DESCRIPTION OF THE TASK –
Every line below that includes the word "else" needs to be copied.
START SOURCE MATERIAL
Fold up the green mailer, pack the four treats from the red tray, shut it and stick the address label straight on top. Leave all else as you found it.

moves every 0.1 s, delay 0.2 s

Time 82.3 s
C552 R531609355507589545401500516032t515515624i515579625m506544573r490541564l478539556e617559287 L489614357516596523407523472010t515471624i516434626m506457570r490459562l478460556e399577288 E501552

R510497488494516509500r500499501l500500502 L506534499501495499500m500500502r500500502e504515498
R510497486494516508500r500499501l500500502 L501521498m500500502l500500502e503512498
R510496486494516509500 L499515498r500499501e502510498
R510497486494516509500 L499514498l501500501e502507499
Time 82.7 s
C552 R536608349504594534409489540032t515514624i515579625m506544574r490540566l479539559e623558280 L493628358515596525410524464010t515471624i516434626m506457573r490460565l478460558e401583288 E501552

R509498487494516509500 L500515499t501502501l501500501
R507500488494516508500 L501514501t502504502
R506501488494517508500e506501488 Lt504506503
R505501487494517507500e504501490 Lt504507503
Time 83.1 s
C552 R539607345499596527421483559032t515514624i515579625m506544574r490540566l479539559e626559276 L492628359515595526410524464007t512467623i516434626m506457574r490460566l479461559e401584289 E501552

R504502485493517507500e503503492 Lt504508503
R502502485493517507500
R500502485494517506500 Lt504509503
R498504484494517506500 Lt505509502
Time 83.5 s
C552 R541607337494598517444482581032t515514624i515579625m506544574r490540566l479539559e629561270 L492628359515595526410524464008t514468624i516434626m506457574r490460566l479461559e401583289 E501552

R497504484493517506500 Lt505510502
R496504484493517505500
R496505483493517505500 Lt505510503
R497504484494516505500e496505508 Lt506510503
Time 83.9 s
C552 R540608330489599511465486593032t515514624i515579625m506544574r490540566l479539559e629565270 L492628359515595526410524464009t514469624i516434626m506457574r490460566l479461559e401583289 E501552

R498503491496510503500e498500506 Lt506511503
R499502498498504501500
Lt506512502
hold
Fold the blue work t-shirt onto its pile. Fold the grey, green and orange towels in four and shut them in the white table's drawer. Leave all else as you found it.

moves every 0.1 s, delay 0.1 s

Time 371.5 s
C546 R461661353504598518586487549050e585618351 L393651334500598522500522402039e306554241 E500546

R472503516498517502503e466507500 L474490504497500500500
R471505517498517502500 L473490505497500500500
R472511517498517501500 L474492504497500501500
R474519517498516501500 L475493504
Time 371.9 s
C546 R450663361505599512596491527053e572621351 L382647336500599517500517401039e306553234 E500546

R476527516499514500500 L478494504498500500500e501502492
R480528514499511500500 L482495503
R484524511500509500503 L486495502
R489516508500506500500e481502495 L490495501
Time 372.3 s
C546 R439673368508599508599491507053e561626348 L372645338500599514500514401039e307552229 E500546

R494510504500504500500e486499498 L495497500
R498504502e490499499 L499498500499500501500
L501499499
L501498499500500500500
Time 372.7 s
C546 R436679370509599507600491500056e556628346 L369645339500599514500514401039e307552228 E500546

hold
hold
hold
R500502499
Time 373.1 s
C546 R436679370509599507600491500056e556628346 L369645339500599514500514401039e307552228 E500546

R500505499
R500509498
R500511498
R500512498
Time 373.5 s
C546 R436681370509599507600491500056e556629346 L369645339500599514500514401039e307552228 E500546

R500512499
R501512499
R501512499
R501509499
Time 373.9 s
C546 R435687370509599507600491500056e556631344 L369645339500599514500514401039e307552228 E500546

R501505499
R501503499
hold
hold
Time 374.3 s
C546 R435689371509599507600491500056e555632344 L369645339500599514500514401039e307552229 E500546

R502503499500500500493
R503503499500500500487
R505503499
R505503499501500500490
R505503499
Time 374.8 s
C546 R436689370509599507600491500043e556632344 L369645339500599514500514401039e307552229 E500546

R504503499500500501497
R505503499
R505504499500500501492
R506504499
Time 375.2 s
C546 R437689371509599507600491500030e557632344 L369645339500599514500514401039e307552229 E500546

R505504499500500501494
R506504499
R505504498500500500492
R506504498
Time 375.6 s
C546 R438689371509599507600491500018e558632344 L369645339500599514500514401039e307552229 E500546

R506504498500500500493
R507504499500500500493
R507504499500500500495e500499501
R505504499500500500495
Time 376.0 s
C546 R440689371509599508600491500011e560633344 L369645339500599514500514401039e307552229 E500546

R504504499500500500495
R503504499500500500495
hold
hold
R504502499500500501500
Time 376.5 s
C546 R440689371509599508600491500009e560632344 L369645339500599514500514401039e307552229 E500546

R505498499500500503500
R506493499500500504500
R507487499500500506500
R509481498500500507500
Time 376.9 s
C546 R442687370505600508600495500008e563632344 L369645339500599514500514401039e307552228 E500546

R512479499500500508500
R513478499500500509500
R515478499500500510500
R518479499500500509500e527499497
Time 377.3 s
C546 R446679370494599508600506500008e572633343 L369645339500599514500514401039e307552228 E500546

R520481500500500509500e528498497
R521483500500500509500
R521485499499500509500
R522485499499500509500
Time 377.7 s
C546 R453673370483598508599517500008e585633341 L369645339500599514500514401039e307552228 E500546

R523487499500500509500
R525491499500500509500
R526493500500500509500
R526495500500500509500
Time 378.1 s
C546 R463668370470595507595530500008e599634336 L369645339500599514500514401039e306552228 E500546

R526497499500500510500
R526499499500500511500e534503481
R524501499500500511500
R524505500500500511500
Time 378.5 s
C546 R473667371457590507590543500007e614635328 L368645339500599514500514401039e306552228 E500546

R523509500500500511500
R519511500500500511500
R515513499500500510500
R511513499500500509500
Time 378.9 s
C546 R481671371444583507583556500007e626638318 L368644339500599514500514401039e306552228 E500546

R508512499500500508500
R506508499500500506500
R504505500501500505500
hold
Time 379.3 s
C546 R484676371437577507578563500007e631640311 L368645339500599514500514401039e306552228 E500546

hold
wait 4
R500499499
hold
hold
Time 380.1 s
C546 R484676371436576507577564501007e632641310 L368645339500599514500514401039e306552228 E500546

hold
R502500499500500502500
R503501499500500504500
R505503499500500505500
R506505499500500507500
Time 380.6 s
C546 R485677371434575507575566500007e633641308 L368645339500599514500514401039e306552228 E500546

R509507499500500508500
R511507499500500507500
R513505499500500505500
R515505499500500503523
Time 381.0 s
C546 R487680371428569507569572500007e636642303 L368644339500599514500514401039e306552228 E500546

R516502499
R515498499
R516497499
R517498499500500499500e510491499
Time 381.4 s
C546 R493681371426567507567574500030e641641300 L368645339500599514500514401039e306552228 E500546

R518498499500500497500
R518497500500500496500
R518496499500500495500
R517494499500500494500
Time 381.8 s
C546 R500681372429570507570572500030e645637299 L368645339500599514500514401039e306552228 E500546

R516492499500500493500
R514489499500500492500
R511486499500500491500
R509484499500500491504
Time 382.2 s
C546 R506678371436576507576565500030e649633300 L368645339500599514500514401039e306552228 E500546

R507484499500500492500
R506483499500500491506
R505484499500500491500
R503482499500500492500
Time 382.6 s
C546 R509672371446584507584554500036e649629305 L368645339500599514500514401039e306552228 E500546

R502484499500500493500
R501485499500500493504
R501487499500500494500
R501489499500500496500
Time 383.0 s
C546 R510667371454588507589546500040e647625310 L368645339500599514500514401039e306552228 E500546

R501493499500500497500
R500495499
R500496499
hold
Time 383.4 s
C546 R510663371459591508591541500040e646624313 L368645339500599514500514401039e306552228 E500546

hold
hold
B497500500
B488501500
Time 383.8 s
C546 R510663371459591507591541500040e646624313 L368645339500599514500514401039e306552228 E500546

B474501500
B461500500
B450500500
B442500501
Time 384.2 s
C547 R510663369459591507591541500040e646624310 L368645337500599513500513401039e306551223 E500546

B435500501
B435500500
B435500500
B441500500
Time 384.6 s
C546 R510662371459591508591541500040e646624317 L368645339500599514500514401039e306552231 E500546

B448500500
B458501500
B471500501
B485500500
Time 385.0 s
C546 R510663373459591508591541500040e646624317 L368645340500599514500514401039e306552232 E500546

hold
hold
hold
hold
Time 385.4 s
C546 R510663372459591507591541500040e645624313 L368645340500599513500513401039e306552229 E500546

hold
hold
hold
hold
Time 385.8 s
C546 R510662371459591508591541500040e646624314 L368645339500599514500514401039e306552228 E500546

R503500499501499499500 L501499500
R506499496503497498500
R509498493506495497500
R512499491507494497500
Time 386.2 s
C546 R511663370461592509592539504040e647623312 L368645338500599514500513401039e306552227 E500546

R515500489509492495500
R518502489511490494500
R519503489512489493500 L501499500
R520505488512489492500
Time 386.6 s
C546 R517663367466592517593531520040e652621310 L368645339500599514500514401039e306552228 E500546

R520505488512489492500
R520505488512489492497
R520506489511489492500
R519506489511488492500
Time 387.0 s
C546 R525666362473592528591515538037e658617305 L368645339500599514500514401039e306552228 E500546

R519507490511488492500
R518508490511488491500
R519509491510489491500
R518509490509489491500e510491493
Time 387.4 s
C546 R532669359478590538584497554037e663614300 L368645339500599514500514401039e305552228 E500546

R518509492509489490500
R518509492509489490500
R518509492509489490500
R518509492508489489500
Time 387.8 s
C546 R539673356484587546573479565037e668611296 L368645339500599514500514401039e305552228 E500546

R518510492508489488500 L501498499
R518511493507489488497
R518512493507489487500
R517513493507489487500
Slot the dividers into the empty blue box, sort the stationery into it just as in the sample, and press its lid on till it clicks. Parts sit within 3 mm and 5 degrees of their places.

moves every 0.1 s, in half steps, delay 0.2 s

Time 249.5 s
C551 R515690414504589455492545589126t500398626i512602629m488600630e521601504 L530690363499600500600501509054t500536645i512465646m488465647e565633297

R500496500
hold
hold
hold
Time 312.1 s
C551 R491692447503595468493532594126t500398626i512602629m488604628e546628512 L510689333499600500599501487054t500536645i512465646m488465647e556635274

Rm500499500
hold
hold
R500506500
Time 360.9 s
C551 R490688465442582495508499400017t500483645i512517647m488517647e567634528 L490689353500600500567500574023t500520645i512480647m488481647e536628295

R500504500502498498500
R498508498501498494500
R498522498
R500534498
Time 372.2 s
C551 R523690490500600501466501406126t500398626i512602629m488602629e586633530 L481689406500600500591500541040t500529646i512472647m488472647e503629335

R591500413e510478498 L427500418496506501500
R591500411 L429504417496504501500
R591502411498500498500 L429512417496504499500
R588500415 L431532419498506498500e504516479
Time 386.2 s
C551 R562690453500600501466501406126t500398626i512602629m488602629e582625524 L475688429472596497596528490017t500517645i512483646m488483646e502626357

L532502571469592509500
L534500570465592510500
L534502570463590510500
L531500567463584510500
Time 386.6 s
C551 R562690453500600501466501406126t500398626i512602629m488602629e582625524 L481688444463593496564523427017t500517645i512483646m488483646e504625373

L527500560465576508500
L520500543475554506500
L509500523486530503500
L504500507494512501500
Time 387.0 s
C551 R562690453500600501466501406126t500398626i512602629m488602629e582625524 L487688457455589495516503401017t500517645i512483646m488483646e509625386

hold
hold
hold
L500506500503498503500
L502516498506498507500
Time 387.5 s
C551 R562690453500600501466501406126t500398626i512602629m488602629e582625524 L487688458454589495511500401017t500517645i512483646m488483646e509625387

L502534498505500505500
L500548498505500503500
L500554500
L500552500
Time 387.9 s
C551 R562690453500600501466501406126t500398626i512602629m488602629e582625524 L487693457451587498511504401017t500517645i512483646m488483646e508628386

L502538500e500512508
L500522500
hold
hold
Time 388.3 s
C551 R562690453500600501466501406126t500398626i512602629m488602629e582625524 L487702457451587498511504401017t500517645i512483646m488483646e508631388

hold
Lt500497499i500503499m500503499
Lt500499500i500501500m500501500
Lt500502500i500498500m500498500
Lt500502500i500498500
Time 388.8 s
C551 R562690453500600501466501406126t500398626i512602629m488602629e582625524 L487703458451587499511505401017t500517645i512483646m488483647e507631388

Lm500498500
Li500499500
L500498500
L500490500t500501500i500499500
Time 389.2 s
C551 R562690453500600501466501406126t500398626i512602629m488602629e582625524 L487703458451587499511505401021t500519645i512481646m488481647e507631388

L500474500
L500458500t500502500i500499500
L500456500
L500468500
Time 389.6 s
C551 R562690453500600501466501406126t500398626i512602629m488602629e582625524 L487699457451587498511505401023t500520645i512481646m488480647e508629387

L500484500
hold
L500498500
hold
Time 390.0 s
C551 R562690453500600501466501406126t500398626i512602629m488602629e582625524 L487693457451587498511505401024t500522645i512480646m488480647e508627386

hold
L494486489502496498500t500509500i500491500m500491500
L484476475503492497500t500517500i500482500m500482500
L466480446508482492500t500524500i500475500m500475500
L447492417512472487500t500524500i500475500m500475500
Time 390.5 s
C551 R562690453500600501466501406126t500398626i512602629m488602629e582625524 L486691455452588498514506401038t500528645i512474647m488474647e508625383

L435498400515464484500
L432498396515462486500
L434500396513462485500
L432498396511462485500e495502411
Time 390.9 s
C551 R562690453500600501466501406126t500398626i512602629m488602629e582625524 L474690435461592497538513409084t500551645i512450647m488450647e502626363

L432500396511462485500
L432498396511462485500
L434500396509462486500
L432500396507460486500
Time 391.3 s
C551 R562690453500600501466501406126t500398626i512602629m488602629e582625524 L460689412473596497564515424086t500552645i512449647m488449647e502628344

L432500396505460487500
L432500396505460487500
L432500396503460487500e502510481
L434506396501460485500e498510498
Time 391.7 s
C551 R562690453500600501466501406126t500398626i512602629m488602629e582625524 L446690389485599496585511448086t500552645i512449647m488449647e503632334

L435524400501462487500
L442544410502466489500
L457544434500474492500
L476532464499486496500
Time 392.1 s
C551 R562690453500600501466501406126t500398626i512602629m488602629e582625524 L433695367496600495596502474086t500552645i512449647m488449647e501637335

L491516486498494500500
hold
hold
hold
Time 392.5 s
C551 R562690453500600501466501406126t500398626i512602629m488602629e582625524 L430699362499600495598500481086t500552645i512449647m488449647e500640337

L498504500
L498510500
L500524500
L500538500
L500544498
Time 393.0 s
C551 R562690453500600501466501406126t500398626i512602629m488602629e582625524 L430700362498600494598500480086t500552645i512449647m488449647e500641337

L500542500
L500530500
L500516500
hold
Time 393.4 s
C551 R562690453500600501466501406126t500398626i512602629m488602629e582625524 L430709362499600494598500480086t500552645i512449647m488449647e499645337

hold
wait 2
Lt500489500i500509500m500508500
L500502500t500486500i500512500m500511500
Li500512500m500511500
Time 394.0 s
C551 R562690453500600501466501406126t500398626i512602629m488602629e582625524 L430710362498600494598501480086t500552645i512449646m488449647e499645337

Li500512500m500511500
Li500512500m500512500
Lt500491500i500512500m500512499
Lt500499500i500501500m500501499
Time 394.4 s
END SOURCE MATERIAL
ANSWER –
Fold up the green mailer, pack the four treats from the red tray, shut it and stick the address label straight on top. Leave all else as you found it.
Fold the blue work t-shirt onto its pile. Fold the grey, green and orange towels in four and shut them in the white table's drawer. Leave all else as you found it.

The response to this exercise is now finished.